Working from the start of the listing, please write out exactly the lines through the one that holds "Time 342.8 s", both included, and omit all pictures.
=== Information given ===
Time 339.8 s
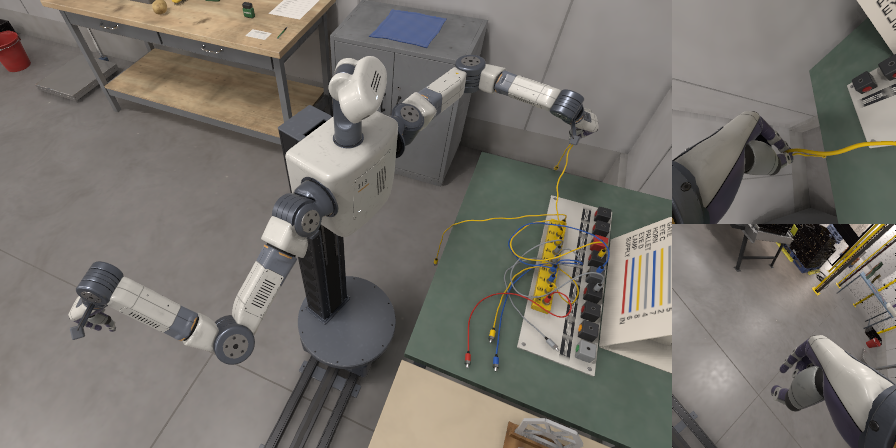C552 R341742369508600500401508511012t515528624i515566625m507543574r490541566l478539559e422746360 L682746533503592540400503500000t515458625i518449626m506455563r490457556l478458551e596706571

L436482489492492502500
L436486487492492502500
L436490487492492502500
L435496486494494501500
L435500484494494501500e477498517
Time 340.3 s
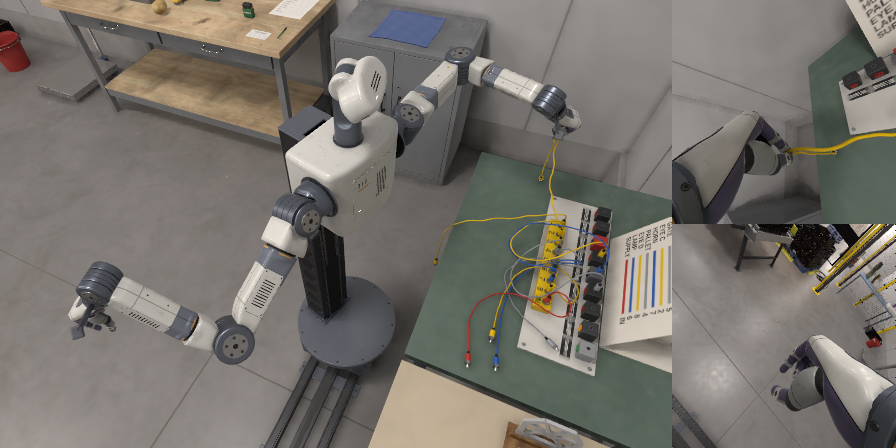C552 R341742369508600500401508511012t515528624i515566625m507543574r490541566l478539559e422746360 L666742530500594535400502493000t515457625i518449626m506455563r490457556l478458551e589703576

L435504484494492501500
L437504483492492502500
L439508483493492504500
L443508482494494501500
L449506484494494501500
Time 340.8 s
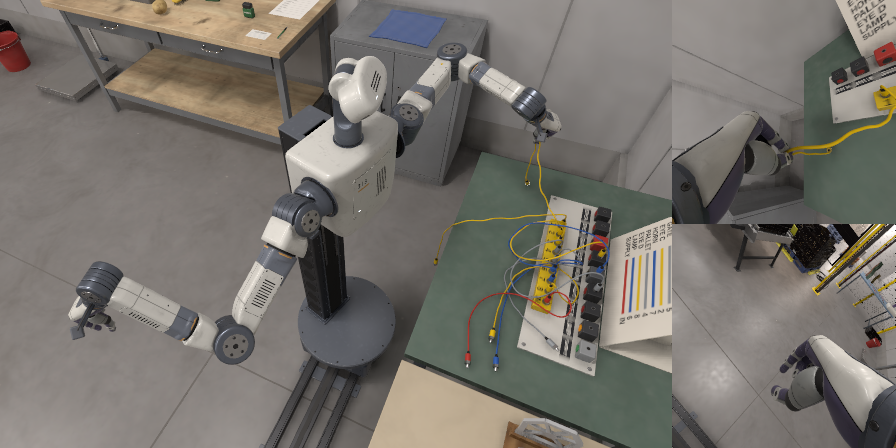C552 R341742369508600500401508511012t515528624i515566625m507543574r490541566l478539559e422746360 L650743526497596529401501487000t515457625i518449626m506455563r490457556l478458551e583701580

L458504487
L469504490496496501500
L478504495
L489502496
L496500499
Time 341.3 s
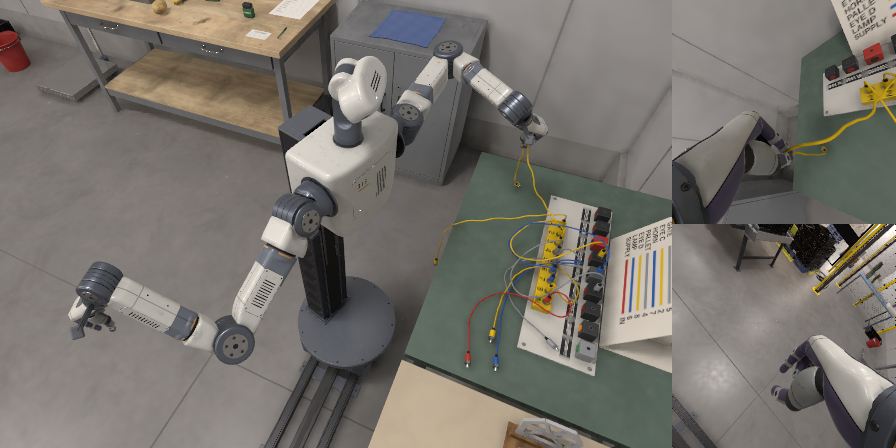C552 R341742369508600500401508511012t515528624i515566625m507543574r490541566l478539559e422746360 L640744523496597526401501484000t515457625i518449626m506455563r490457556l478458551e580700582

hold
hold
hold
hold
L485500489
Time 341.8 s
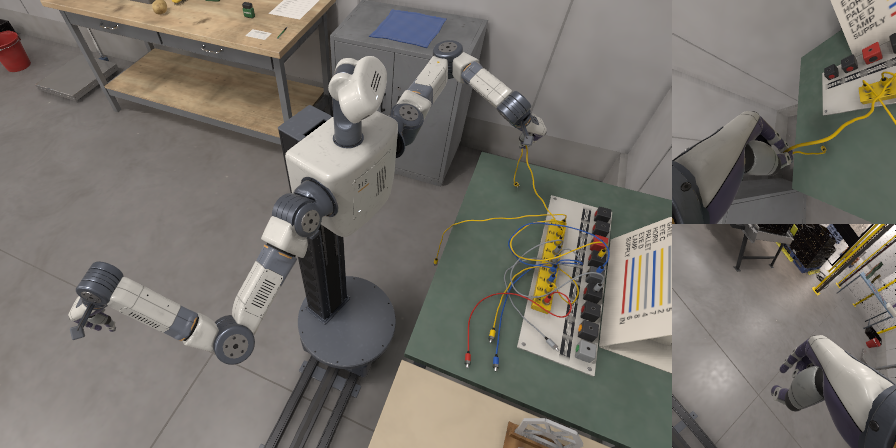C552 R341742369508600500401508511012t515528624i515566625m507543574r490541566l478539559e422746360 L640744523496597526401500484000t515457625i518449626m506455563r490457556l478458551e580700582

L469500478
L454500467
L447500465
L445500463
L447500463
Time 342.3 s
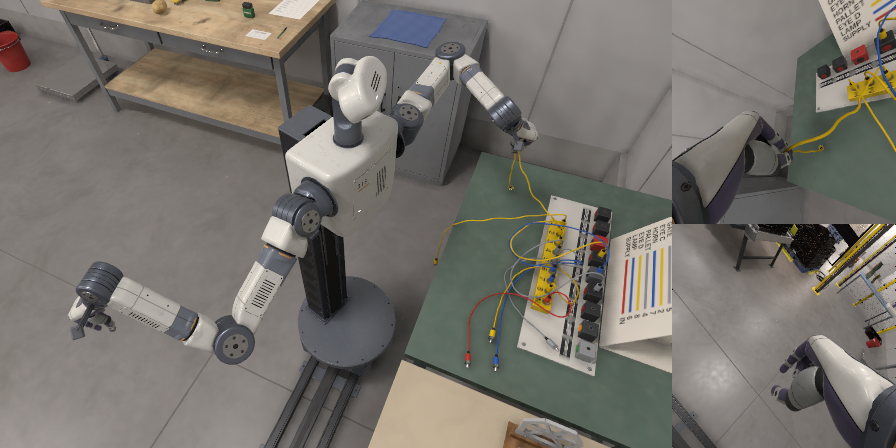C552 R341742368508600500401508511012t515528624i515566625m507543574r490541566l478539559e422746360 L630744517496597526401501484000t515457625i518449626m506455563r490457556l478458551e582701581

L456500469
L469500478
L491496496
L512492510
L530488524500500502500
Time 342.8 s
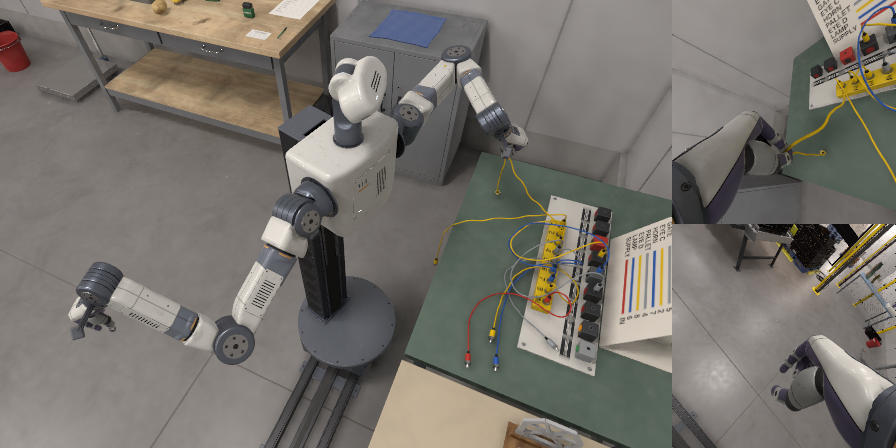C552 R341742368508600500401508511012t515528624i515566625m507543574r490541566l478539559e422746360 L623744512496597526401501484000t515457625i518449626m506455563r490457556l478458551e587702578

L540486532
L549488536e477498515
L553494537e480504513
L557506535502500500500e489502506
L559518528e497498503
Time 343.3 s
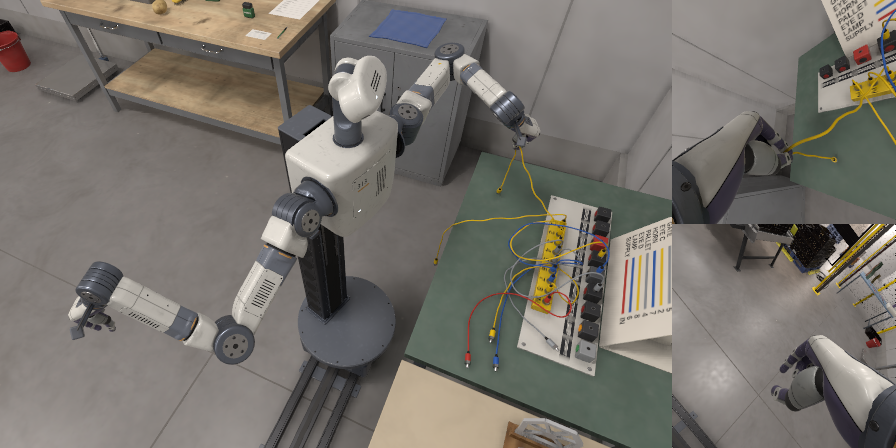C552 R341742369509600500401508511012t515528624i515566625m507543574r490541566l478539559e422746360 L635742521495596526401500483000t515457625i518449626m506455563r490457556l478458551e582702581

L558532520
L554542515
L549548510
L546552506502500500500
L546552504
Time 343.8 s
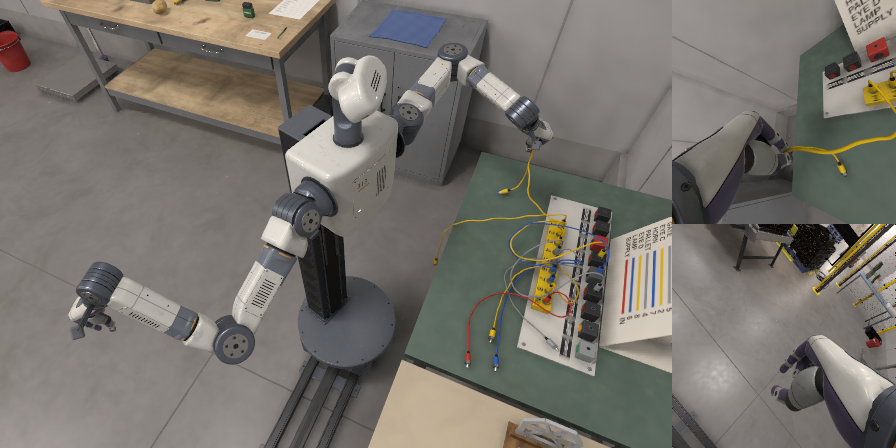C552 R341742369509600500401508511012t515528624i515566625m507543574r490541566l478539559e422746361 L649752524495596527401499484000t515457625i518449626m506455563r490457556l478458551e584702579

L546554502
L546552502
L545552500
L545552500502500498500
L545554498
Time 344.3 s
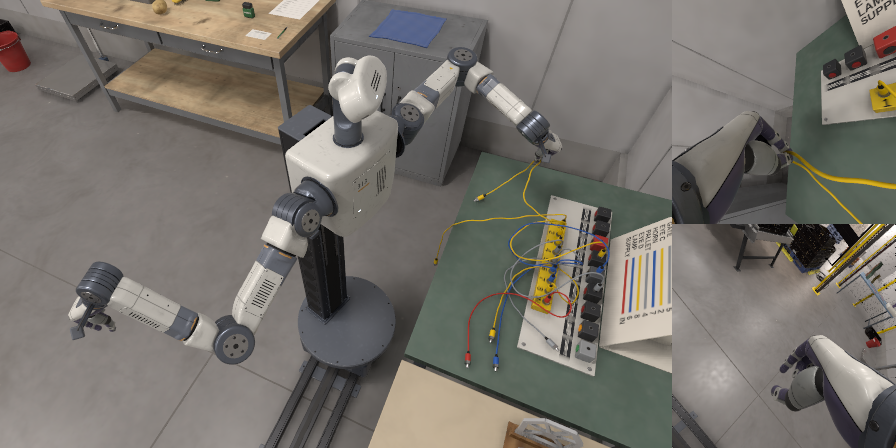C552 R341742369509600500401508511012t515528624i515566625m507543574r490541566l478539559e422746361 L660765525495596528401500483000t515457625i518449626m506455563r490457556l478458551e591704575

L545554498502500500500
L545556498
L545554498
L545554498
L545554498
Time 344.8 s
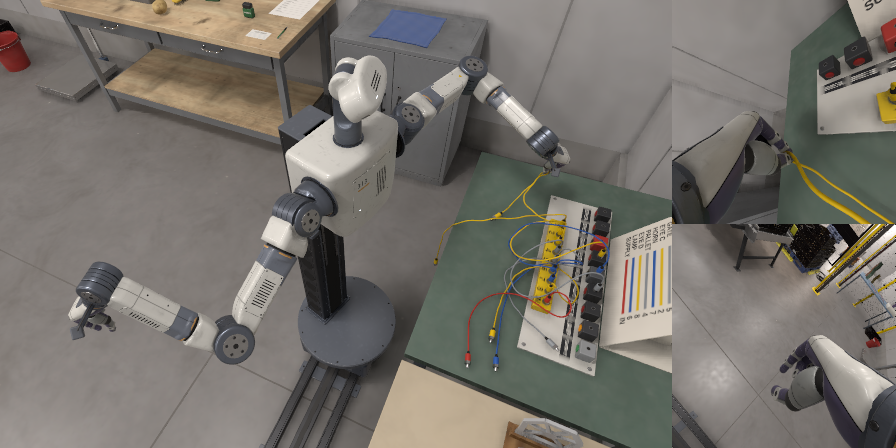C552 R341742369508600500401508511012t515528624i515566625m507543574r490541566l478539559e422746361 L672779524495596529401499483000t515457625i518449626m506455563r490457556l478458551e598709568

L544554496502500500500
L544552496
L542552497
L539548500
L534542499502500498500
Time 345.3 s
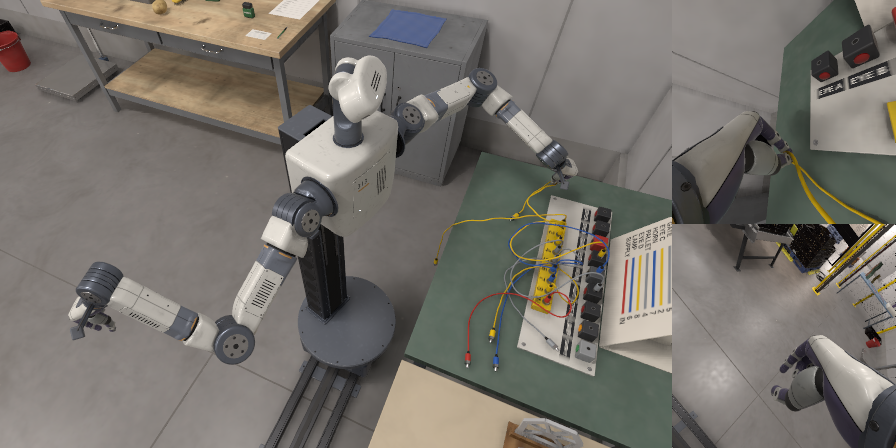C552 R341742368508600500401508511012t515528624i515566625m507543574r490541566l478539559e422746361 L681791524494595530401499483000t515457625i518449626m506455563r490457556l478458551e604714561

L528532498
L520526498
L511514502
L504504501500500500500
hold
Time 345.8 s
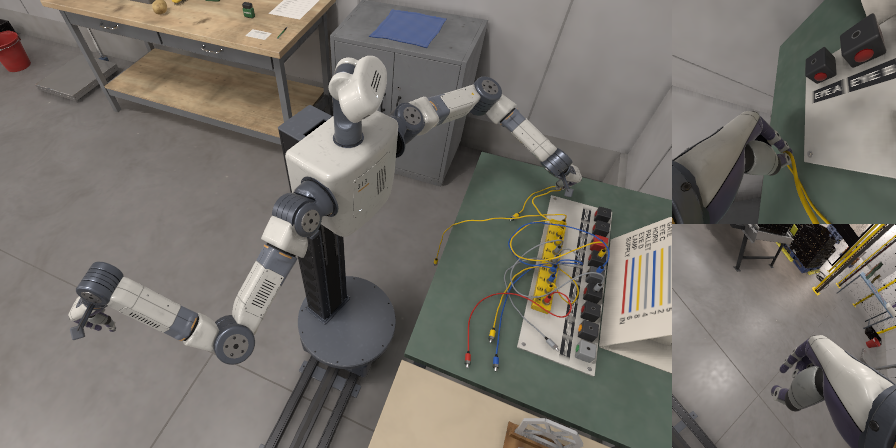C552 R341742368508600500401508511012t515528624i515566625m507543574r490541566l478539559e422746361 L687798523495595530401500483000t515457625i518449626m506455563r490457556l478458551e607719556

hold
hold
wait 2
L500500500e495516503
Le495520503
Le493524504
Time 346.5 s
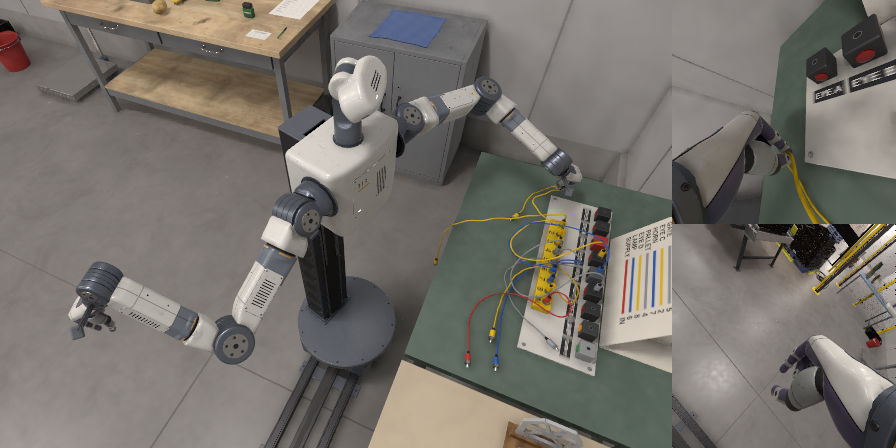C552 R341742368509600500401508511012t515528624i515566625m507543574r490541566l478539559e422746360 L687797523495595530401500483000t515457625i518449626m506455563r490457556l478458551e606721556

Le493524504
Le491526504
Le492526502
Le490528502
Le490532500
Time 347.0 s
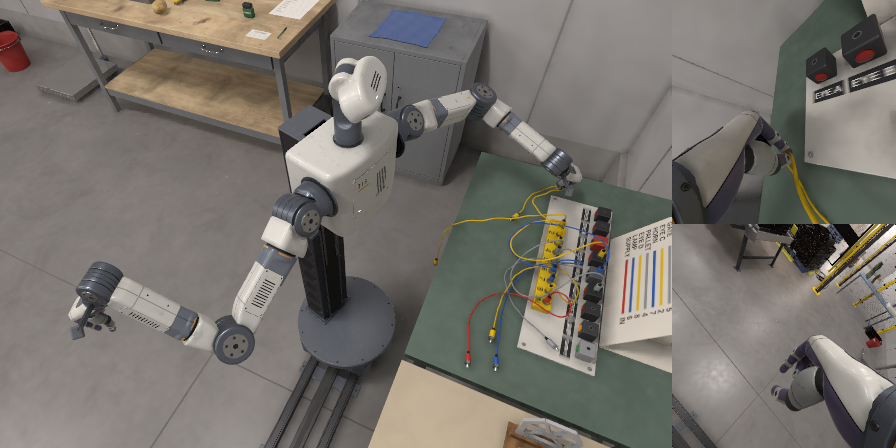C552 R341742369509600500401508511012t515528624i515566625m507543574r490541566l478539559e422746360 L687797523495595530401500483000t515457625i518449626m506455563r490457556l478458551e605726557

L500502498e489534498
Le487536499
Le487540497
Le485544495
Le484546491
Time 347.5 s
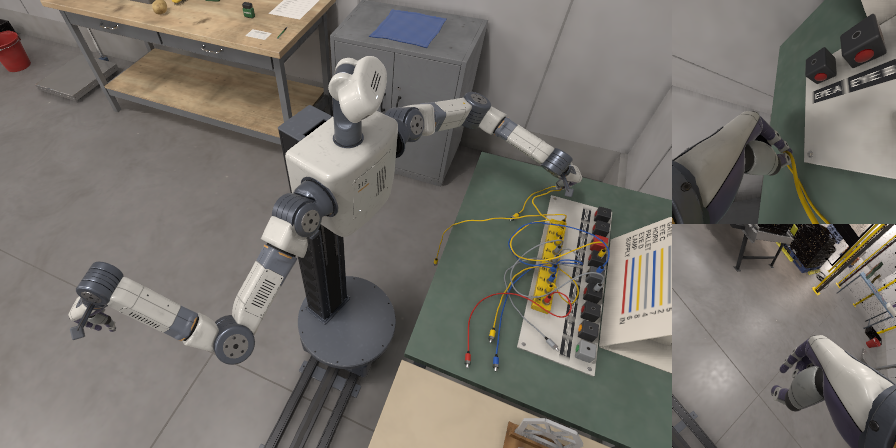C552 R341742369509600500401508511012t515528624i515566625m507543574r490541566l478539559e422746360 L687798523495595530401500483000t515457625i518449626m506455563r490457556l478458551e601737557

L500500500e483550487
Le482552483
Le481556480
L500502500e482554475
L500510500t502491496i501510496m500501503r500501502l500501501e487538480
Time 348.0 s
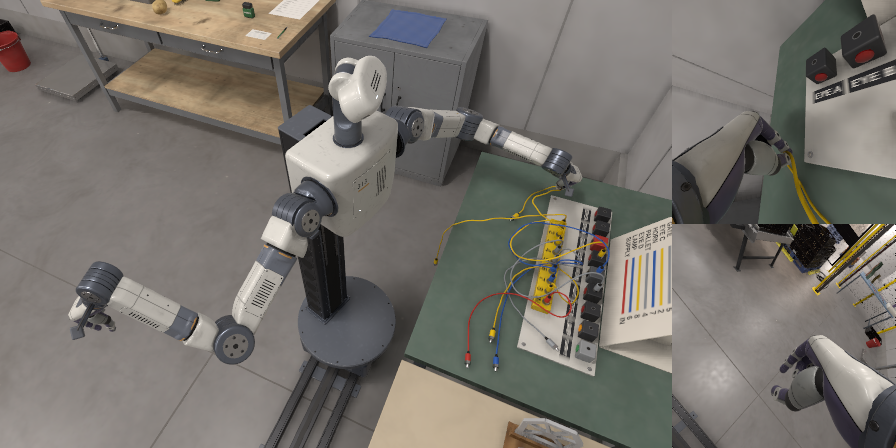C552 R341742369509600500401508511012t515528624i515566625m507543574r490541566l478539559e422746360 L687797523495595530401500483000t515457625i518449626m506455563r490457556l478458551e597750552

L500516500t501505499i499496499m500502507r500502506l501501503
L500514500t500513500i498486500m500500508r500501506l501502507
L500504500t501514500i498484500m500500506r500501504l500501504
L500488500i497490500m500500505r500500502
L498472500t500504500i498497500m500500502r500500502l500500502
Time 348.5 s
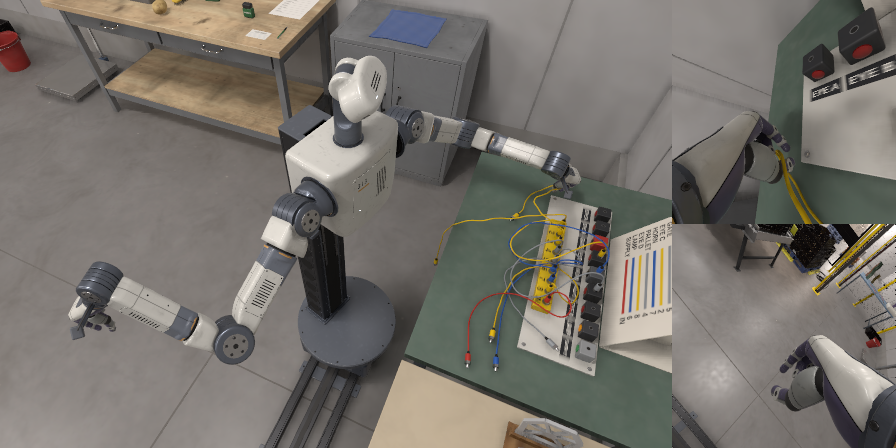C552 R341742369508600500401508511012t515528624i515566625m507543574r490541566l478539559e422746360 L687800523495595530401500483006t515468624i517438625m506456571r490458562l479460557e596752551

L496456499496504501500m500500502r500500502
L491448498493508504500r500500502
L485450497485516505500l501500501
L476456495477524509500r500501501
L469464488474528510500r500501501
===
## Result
Time 339.8 s
C552 R341742369508600500401508511012t515528624i515566625m507543574r490541566l478539559e422746360 L682746533503592540400503500000t515458625i518449626m506455563r490457556l478458551e596706571

L436482489492492502500
L436486487492492502500
L436490487492492502500
L435496486494494501500
L435500484494494501500e477498517
Time 340.3 s
C552 R341742369508600500401508511012t515528624i515566625m507543574r490541566l478539559e422746360 L666742530500594535400502493000t515457625i518449626m506455563r490457556l478458551e589703576

L435504484494492501500
L437504483492492502500
L439508483493492504500
L443508482494494501500
L449506484494494501500
Time 340.8 s
C552 R341742369508600500401508511012t515528624i515566625m507543574r490541566l478539559e422746360 L650743526497596529401501487000t515457625i518449626m506455563r490457556l478458551e583701580

L458504487
L469504490496496501500
L478504495
L489502496
L496500499
Time 341.3 s
C552 R341742369508600500401508511012t515528624i515566625m507543574r490541566l478539559e422746360 L640744523496597526401501484000t515457625i518449626m506455563r490457556l478458551e580700582

hold
hold
hold
hold
L485500489
Time 341.8 s
C552 R341742369508600500401508511012t515528624i515566625m507543574r490541566l478539559e422746360 L640744523496597526401500484000t515457625i518449626m506455563r490457556l478458551e580700582

L469500478
L454500467
L447500465
L445500463
L447500463
Time 342.3 s
C552 R341742368508600500401508511012t515528624i515566625m507543574r490541566l478539559e422746360 L630744517496597526401501484000t515457625i518449626m506455563r490457556l478458551e582701581

L456500469
L469500478
L491496496
L512492510
L530488524500500502500
Time 342.8 s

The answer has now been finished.